Una notte di 12 anni, la vera storia di Pepe Mujica in un film necessario

by Giuseppe Procino
Una notte di 12 anni

Ci sono film necessari che sanno arrivare al momento giusto, e talmente necessari da sembrare didascalici rispetto al periodo storico presente. Se si aggiunge che il “tratto da una storia vera” iniziale acquisisce una valenza quasi universale quando quella “storia vera” di cui si parla è anche specchio di avvenimenti storici decisivi, quel film, oltre che rispondere a una necessità, acquisisce il carattere dell’urgenza.

D’altronde la storia è un ciclo continuo, in cui situazioni e avvenimenti sono destinati a ripetersi, pur con forza e intensità differenti.

“Una notte di 12 anni” è questo: un film necessario ed urgente per comprendere i meccanismi del potere e delle derive autoritarie a cui stiamo assistendo.

Siamo in Uruguay, nel settembre del 1973. In seguito al colpo di stato militare, guidato da Bordaberry, è guerra aperta alle organizzazioni e ai partiti della sinistra. Dichiarata fuori legge ogni forma di dissenso e di divergenza politica, molti esponenti vengono imprigionati e sottoposti a torture fisiche e psicologiche disumane.

Questo film è il racconto di tre di loro: Jose “Pepe” Mujica, Mauricio Rosencof ed Eleuterio Fernandez Huidobro. La loro colpa è di essere tre ‘tupamaros’, appartenenti cioè all’organizzazione di guerriglia urbana di ispirazione marxista-leninista attiva in Uruguay tra gli anni ‘60 e ‘70. 

Tratto dal romanzo autobiografico “Memorias del calabozo” (Memorie dal carcere) scritto a quattro mani proprio da Rosencof e Huidobro, “Una notte di 12 anni” è un film  claustrofobico, permeato di una violenza mai esplicita pur esplicitamente suggerita, una pellicola che a volte sfiora i toni del teatro dell’assurdo Pinteriano.

È appunto l’assurdo il filo conduttore dell’intera vicenda, l’incapacità di poter reagire al processo umiliante di disumanizzazione dei tre protagonisti, ridotti allo stato primordiale di ‘bestie’. Si tratta di un assurdo che sfiora il grottesco, ma che si rivela assolutamente reale. Eppure il film di Alvaro Brechner non è un film pessimista. Al contrario, è un film in cui la speranza vigila con attenzione sui tre protagonisti.
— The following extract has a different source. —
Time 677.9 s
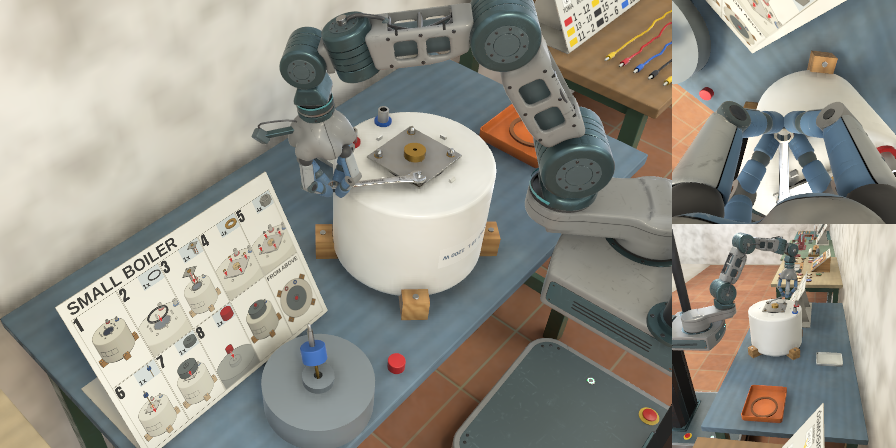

È la speranza del sentimento di ‘humanitas’ che fa capolino nell’amicizia tra Mauricio Rosencof e uno dei suoi carcerieri, la speranza di non impazzire del giovane “Pepe” Mujica, la speranza di Fernandez Huidobro (un Alfonso Tort che ci regala la più riuscita delle tre interpretazioni) di potersi ricongiungere alla sua famiglia, ma soprattutto la speranza del cambiamento.

Dopotutto, la storia ha dato ragione a quel soffio di speranza. I tre Tupamaros hanno davvero cambiato le sorti del loro paese: Rosencof è diventato una delle firme più autorevoli della nazione, Huidobro e Mujica due figure politiche di spicco. “Pepe” Mujica è diventato presidente dell’Uruguay nel 2010 e per la sua sensibilità verso gli ultimi si è guadagnato l’appellativo di “Presidente più povero del mondo”.

Una storia vera, quindi, raccontata con un equilibrio perfetto tra pathos e gelida cronaca, seppur a tratti (nello specifico nel narrare le vicende di Mujica) prenda in prestito espedienti stilistici dal thriller di cassetta.

Álvaro Brechner torna ancora una volta, dopo “Mr. Kaplan”, a occuparsi della memoria storica della propria nazione e dell’incapacità di far pace con la propria storia.

Se nel suo film precedente,  campione d’incassi in Uruguay nel 2014, affrontava il tema delle fughe dei nazisti in America Latina attraverso una rivisitazione del Don Chisciotte in una bizzarra chiave contemporanea, il riferimento, questa volta, è indubbiamente al referendum del 1989, in cui il popolo uruguaiano concesse l’amnistia (revocata nel 2004) ai responsabili dei crimini della dittatura militare. 

Forse è proprio grazie alla memoria che oggi l’Uruguay è uno dei paesi più progressisti dell’America Latina, perché ha imparato dal proprio passato e non ha mai dimenticato anni di battaglie politiche per ottenere i propri diritti. Ed evidentemente, anche grazie a Brechner, anche il suo cinema sa farne memoria.